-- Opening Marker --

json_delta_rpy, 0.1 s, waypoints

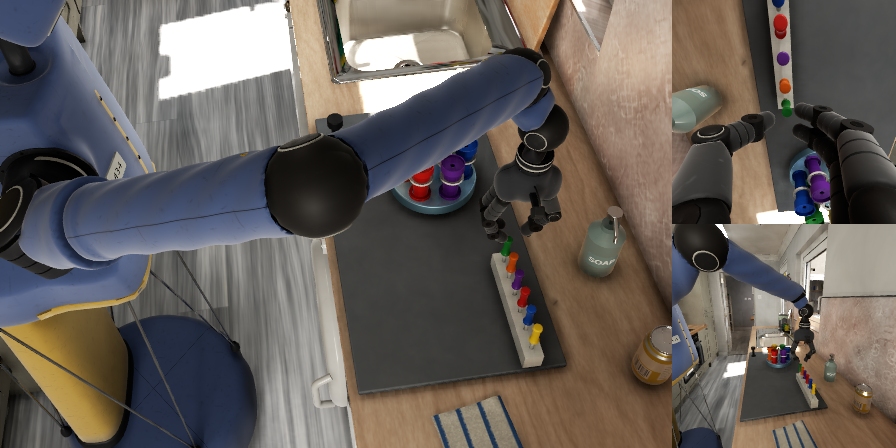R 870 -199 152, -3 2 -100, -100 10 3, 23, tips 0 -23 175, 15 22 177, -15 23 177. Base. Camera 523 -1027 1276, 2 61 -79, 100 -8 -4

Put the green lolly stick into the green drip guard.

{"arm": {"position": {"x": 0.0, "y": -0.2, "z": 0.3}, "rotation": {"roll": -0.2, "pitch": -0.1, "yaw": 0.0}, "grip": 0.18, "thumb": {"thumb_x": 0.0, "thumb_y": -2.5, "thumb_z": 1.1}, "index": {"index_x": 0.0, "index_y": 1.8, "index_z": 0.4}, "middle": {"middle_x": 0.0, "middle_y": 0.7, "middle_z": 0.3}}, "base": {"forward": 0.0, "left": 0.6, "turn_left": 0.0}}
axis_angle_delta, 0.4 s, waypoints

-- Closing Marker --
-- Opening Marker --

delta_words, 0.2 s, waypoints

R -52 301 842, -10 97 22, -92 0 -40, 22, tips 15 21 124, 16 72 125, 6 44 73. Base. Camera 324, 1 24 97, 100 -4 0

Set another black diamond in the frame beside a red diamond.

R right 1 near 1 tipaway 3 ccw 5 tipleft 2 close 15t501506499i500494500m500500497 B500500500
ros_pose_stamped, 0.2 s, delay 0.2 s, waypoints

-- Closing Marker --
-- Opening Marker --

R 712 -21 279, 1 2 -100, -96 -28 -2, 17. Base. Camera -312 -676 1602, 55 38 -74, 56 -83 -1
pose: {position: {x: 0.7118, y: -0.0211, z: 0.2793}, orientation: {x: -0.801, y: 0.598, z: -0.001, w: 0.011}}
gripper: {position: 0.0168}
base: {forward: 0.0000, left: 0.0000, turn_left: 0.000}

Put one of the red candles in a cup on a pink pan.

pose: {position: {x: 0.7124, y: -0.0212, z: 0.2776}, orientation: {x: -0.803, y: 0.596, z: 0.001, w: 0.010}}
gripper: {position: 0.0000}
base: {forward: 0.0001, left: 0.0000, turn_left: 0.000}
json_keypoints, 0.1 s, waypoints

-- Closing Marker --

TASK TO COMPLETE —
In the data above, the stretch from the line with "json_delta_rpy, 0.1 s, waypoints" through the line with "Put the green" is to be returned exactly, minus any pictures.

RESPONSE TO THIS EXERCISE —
json_delta_rpy, 0.1 s, waypoints

R 870 -199 152, -3 2 -100, -100 10 3, 23, tips 0 -23 175, 15 22 177, -15 23 177. Base. Camera 523 -1027 1276, 2 61 -79, 100 -8 -4

Put the green lolly stick into the green drip guard.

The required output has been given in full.